A codebase of end-to-end NLP project: from retriving the data from the DB, EDA, Model Selection/Validation, and to Operationalization.
.
├── misc # database config
├── artifacts # Model persistence directory
├── code # Source code (alternatively `lib` or `app`)
├── asset
├── models # Deep learning model architecture modules
├── bert_document_lstm.py
├── bert_scc.py
├── src # Source code
├── data_process.py # data loading and data manipulation
├── train.py # training model
├── predict.py # predict module
├── main.py # to accpet command-line arguments which specify if you want to train a model or make a prediction
├── etc..
├── data # put train/val data
├── notebooks # including .html and .ipynb version of notebook
├── requirements.txt # dependencies
└── README.md
-
Problem Definition: formulate the problem into multi-class classification task
-
1.1 I append main-product into each sub-product as our unique products(generate classes), 98 products(classes) totally.

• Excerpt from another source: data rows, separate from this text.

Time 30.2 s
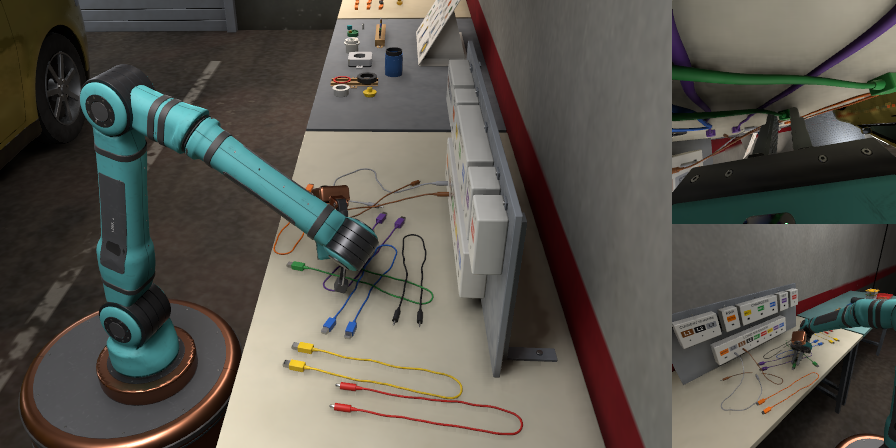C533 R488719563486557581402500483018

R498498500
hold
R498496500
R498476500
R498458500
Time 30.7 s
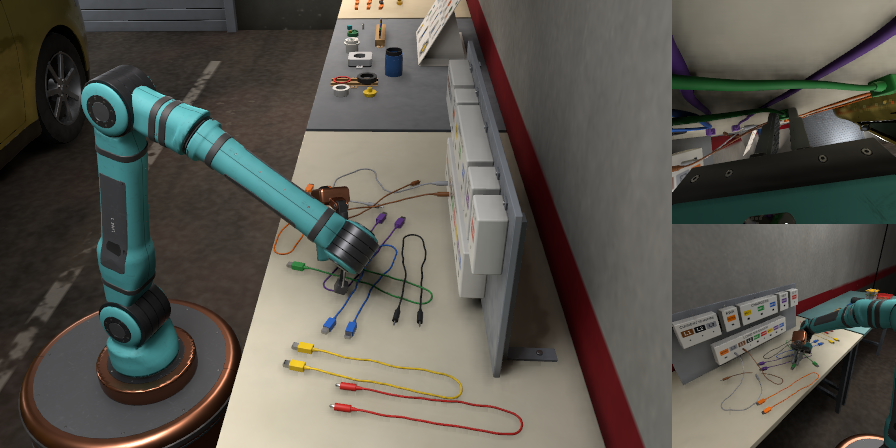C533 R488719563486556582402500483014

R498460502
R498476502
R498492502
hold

- 1.1.1 For example, let's say MAIN_PRODUCT is Prepaid card and SUB_PRODUCT is Mobile wallet, then I got one unique product called as one class Prepaid card-[CON]-Mobile wallet
-
1.2 Compare top N number of products vs coverage to determine if our model should cover all products.

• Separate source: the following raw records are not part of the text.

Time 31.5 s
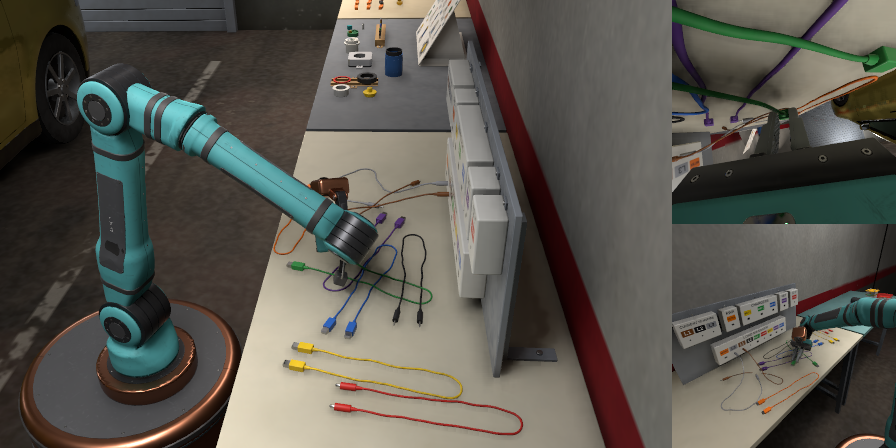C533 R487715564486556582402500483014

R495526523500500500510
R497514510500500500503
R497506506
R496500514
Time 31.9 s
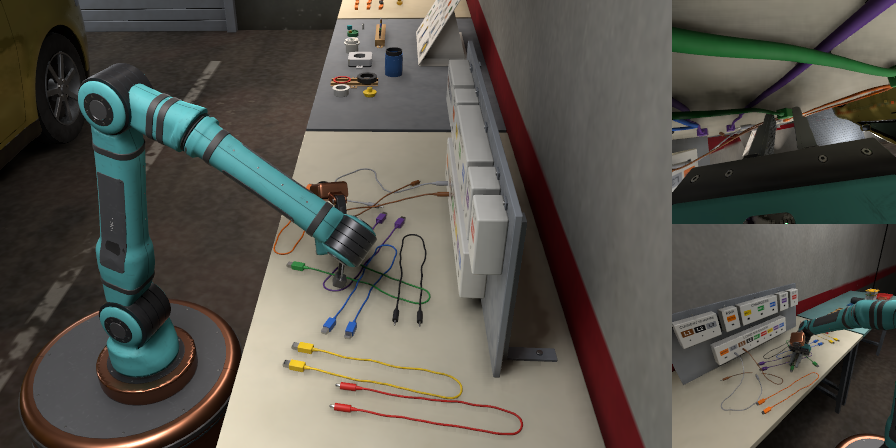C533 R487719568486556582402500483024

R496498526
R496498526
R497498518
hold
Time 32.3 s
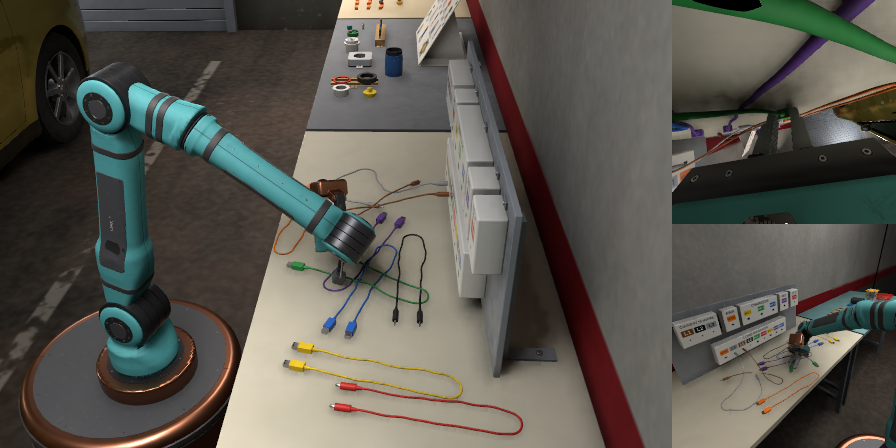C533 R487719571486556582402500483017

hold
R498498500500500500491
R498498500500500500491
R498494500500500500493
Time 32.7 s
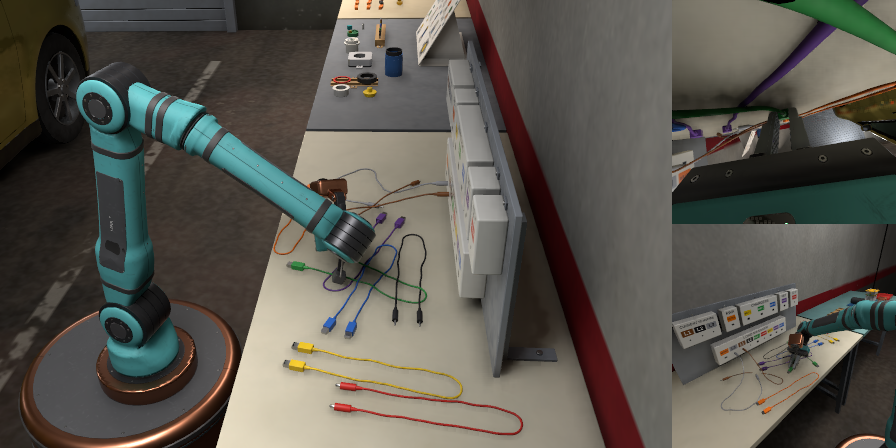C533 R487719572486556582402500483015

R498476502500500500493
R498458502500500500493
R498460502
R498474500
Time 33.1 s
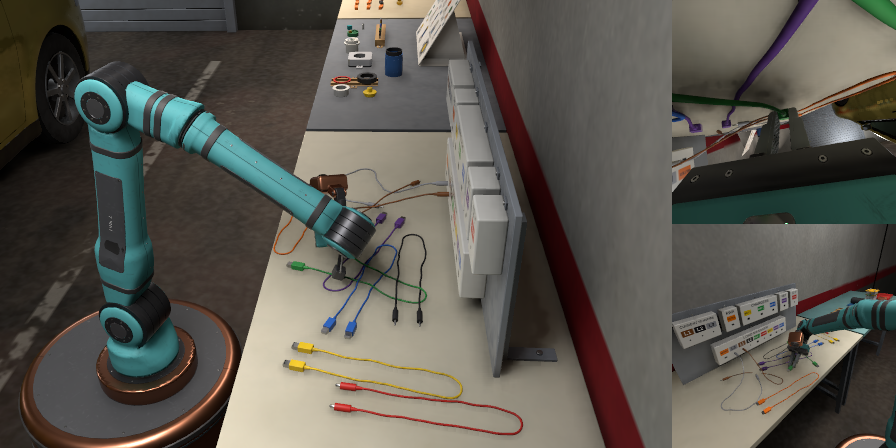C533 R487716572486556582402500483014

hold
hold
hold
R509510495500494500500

- 1.2.1 For example, let's consider N = 5, we have around 50% coverage of all prodcuts
- 1.2.1 For example, let's consider N = 50, we have around 98% coverage of all prodcuts
-
-
Train/Test split: split dataset int train and one hold-out validatiing set to do experiment(80/20)
-
Models
- 3.1 Fasttext
- 3.1.1 I use fasttext model as benchmark because it can be done quicky(without gpu needed) and get not bad resully usually.
- 3.1.2 Please find my experiment result in Question. c.ipynb
- 3.2 BERT single sentence classification
- 3.2.1 I used a model considering top 50 most frequen unique product(main+sub product), as known as 51 classes covering around 98% of total products as my final model, saved in artifacts dir.

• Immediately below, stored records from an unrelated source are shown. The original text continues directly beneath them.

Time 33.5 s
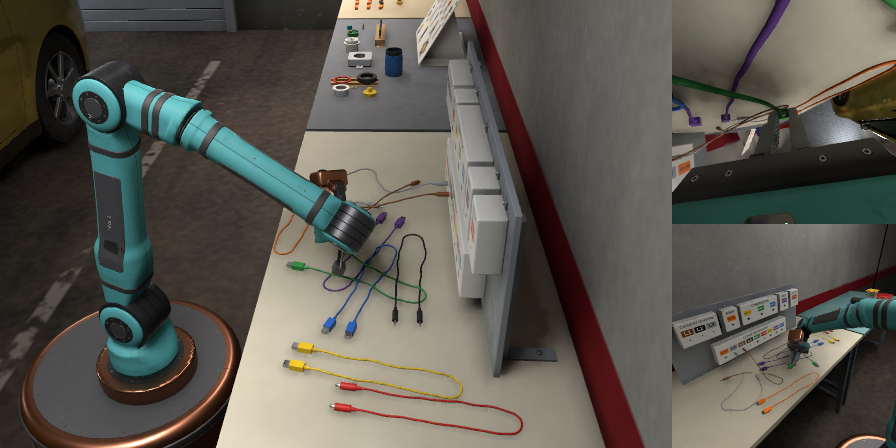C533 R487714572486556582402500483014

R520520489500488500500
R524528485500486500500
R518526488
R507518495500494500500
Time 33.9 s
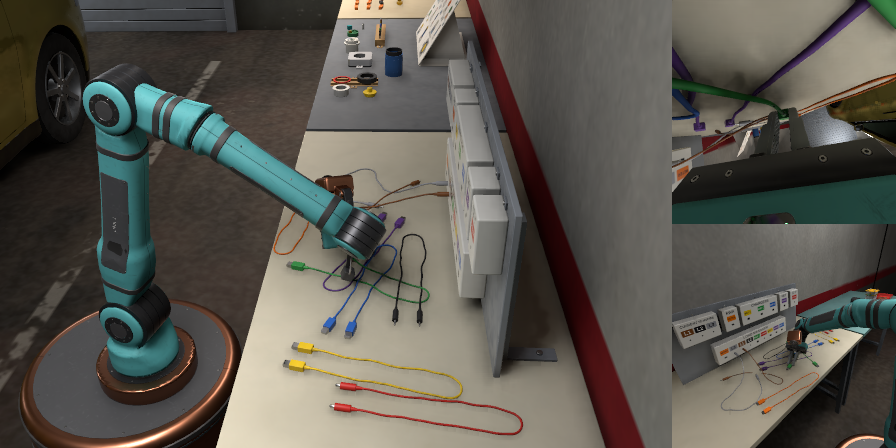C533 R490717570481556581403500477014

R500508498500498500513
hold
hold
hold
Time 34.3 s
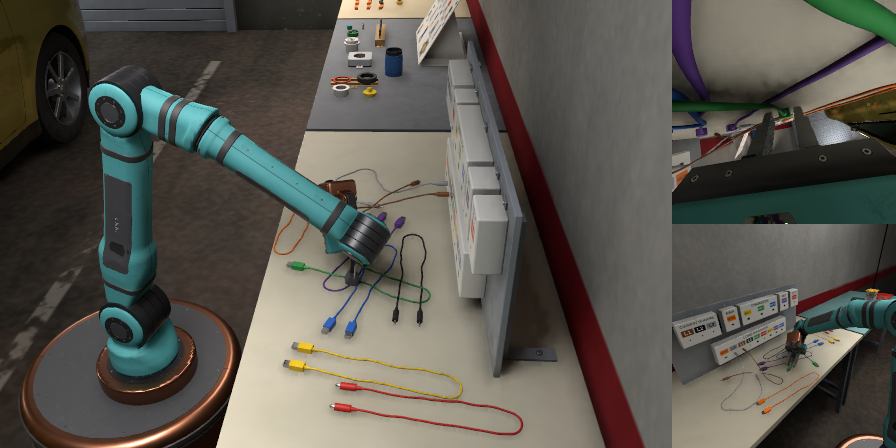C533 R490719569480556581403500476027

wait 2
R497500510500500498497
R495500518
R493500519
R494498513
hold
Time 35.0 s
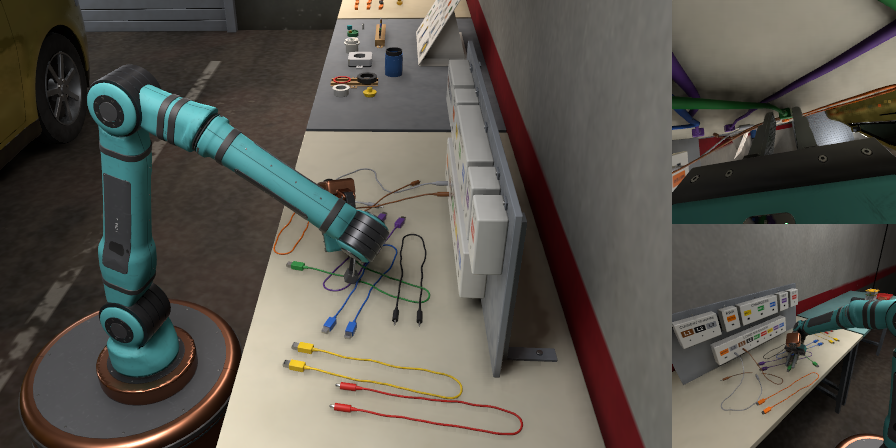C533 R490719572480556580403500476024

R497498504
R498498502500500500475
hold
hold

- 3.2.1 It has around 63% accuracy and 0.45 f1 score with only 20 epochs
- 3.3 BERT document + lstm classificaiton
- 3.3.1 I take long sentence as a document: split long text into a couple of chunks(sentences)
- 3.3.2 Using LSTM to capure documen representation
- 3.3.3 there's no time to train on more epochs to see if it helps compared to 3.2
- 3.1 Fasttext
Notes:
- For more details, please see my code and jupyter notebook
We will be utilizing a PostgreSQL 11 server for storing and retrieving data and Docker for hosting it. To do this, first install Docker: https://docs.docker.com/.
Once installed, run the following commands in your terminal:
- To run the server:
docker run -d --name ht_pg_server -v ht_dbdata:/var/lib/postgresql/data -p 54320:5432 postgres:11
- Check the logs to see if it is running:
docker logs -f ht_pg_server
- Create the database:
docker exec -it ht_pg_server psql -U postgres -c "create database ht_db"
- Load data in the database:
pip install -r misc/requirements.txt
python misc/etl.py
To demonstrate the feature, please run the below command line in order.
Notes:
- Follow the Preparation I mentioned in the above first.
- We suggest to use a virtual enviroment with python 3.7 to execute the below scripts.
- At least one GPU resouce wth Tesla V100 16GB for training
- Prerequisites
pip3 install -r requirements.txt
- Train: pulls the raw data from the DB and generates the fitted model artifact (it should be stored under the artifacts
python3 main.py --train True
- Predict
python3 main.py --predict "My father attempted to clear a debt with a collection agency. They informed him that he could settle the debt for a specific amount. He received a letter stating that if wanted to resolve the issue all he would have to do would pay the settlement amount."
The thing I think it can be improved if more time povided:
- More Survey on Long Text Classification: Deu to maximum limit of sequence length 512 of BERT and GPU memory, we need a way to cope with long text of our data.
- Parameter tuning: Because fine-tuning on BERT model is time-consuming requires more GPU computing resources, I do not do this in this phase. Otherwise, I can try
- 2.1 More epochs than 50
- 2.2 Tuning Batch Size and Learning Rate
- For serving, unit test and integration test, CI/CD pipeline, api deployment, and etc should be considered.